The Welsh Conservatives are calling for the Labour Government to introduce a cancer action plan – Wales being the only British nation without one – as it holds its debate on gynaecological cancer.
In the Senedd today, the official Opposition will also ask Labour ministers to urgently conduct a review into gynaecological cancer waiting times and ensure that workforce plans for cancer specialists have a focus on gynaecological health.
Commenting, Welsh Conservative leader Andrew RT Davies MS said:
“There is little doubt that the pandemic has accelerated inequalities in healthcare, and no more so than in female cancers, but we wouldn’t be in such a poor situation if we had a government with a strategy to tackle these deadly diseases.
“It is this total lack of foresight by Labour in Cardiff Bay – the only government in the UK without a proper cancer plan – that has placed women in such a perilous position, where the one-year and five-year survival rates for cancer of the uterus having dropped significantly over the last decade.
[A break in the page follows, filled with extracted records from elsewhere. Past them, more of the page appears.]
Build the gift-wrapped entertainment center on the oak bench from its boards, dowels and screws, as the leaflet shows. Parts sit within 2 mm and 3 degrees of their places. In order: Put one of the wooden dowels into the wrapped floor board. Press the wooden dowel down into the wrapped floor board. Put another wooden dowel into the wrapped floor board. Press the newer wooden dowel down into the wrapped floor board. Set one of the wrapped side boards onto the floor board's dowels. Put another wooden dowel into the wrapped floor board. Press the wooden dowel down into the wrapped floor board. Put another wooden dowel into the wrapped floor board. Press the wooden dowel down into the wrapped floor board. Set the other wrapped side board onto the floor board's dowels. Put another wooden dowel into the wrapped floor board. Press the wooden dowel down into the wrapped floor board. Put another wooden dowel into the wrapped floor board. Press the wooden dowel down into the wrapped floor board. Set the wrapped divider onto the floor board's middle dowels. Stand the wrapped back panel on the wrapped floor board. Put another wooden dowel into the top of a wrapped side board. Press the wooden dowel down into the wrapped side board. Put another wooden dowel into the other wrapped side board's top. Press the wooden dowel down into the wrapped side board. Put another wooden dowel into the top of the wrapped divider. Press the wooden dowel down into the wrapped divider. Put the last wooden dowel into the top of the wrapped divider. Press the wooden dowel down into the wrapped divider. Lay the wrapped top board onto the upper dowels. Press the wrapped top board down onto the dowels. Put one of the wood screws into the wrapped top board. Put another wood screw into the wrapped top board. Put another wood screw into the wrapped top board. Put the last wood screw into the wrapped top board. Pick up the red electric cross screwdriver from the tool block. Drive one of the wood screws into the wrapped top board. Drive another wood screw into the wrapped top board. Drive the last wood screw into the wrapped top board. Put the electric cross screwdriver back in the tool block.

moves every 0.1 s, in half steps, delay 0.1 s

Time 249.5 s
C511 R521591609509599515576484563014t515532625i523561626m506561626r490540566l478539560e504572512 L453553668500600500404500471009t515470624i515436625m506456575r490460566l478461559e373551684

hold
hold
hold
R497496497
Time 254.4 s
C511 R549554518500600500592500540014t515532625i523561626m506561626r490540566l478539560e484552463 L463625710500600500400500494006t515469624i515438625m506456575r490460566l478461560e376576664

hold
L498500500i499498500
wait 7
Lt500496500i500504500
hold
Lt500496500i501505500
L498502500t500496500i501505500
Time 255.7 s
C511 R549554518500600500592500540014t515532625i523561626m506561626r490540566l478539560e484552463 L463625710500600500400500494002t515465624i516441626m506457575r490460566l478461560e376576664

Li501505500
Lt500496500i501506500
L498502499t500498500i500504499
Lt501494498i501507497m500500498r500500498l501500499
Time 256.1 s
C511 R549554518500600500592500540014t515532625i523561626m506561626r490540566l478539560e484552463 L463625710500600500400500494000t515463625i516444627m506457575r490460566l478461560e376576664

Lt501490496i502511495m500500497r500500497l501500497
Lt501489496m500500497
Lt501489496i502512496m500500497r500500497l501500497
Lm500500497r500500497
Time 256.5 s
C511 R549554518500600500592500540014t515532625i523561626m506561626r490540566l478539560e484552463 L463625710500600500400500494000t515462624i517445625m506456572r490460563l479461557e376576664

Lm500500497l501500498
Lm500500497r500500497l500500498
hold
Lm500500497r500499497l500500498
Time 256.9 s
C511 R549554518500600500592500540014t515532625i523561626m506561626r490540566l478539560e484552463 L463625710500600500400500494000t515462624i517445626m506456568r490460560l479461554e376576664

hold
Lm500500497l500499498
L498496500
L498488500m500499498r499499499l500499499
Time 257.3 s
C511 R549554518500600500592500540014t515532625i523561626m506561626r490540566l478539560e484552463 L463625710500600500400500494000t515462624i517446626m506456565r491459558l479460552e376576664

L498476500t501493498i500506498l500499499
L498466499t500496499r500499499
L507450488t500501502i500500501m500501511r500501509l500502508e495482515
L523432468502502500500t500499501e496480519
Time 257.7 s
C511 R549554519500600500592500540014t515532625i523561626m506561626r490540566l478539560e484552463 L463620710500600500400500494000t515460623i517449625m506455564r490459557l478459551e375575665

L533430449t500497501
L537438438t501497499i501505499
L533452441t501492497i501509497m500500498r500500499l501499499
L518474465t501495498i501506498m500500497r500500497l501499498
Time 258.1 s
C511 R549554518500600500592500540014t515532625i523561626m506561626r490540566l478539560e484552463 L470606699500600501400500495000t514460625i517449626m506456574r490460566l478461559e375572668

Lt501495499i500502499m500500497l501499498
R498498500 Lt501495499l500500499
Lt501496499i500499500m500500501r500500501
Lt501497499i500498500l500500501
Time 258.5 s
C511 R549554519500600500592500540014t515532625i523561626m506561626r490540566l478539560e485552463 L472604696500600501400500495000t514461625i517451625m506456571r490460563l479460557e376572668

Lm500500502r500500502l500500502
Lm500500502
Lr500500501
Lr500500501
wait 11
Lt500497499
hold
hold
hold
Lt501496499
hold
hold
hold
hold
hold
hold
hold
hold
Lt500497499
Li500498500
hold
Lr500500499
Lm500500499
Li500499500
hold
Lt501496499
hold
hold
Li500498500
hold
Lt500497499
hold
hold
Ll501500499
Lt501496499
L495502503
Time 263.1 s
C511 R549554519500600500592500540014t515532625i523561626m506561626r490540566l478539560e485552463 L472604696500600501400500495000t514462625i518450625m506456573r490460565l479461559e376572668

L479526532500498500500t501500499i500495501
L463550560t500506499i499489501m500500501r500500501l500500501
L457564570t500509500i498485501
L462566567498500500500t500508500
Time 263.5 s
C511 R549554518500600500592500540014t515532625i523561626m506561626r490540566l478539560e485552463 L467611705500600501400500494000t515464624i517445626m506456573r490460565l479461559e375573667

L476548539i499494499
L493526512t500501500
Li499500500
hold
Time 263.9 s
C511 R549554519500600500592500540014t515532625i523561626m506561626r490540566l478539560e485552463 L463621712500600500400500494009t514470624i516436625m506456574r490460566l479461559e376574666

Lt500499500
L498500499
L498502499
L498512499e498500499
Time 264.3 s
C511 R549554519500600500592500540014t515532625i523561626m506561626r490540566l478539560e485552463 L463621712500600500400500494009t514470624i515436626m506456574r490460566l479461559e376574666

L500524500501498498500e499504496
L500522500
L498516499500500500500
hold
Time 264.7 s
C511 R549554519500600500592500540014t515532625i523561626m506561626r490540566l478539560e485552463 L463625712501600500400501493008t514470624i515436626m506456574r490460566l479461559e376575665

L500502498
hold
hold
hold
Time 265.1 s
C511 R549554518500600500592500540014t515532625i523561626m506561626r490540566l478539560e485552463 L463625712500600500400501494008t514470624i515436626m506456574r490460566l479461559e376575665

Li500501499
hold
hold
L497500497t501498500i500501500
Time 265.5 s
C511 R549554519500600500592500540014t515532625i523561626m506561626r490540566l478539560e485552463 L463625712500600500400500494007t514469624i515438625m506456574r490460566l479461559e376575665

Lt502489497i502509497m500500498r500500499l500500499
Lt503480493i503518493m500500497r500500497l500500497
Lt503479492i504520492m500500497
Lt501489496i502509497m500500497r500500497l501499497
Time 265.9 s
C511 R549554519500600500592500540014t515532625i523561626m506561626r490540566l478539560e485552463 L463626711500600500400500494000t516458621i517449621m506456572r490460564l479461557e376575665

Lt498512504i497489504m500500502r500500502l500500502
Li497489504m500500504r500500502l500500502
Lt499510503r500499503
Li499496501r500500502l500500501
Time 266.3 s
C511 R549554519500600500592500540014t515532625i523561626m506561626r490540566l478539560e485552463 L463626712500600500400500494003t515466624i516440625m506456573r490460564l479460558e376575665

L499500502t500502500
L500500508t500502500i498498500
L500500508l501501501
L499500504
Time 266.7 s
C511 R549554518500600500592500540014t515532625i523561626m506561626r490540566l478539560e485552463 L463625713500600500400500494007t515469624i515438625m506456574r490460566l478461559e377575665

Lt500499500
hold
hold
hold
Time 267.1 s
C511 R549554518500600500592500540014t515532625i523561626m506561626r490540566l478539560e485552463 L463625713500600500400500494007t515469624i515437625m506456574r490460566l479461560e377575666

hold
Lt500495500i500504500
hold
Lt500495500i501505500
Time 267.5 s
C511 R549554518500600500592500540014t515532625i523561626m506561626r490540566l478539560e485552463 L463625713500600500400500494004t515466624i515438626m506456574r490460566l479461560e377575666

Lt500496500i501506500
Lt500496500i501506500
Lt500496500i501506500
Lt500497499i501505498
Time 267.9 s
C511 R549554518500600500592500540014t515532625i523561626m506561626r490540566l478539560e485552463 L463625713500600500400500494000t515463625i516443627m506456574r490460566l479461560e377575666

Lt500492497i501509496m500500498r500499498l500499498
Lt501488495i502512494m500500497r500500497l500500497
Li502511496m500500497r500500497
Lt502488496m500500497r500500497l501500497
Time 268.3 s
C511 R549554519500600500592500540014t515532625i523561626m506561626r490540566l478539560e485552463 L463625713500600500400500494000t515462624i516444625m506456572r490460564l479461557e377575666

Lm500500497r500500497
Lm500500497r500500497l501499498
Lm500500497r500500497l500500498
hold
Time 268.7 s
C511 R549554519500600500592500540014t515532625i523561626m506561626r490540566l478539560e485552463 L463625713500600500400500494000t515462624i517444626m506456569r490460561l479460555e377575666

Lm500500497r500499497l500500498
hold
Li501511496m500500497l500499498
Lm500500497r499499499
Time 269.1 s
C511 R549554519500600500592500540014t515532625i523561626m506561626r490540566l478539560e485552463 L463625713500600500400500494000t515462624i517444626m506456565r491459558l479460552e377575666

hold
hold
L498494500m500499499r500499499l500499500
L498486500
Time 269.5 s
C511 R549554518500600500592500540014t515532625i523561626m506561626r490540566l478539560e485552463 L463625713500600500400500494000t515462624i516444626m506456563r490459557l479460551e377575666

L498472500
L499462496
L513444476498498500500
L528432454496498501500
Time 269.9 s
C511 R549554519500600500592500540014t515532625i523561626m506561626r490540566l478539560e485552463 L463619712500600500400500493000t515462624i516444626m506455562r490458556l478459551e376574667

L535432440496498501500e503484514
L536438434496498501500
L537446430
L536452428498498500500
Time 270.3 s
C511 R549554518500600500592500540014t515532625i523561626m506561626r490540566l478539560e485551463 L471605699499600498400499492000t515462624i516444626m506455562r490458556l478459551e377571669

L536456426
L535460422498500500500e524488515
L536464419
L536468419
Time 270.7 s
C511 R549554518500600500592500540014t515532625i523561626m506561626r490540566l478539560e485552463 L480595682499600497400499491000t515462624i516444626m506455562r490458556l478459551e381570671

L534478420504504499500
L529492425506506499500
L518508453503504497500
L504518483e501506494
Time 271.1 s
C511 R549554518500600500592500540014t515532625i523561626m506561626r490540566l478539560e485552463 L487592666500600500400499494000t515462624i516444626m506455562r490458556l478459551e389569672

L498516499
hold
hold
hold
“Even before Covid, Wales was already behind other UK nations in terms of cancer survival rates. Since then, there have been thousands of misdiagnoses, not helped by a drop in 40,000 people going to hospital for cancer treatment in the first year of the pandemic due to lockdowns.
“Labour need to get a grip on the NHS and stop breaking all the wrong records.”
Other governments across the UK have published or consulted on cancer strategies which are far more comprehensive and targeted than the Labour Government in Cardiff Bay’s Cancer Quality Statement.
England’s Long Term Plan was published in 2018 and Scotland’s cancer strategy was launched in 2016, both added to with a Cancer Workforce Plan in the former and a cancer strategy for children and young people in the latter. Northern Ireland consulted on in its proposal in November 2021.
September marks Gynaecological Cancer Awareness Month, and the Welsh Conservatives wanted to highlight the poor health provision available to sufferers, with one-year and five-year survival rates for cancer of the uterus having dropped significantly over the last decade.
Additionally, the lowest single cancer pathway performance by tumour site is gynaecological, with less than a third of patients being seen within 62 days. This is exacerbated by 80% of women who work full-time unable to get to a convenient cervical screening appointment.
This has coincided with fewer women being checked regularly for gynaecological cancers. Pre-pandemic, cervical screening coverage was 73.2% across Wales for women aged 25-64, meaning 1-in-4 hadn’t been tested. Five year coverage for this age range in 2018/19 were at their lowest in 10 years at 75.7%.
Shockingly, the pandemic has hit cervical screening coverage further. In October 2021, Public Health Wales found that coverage for Wales fell to 69.5%, below the minimum service standard for coverage of 70%.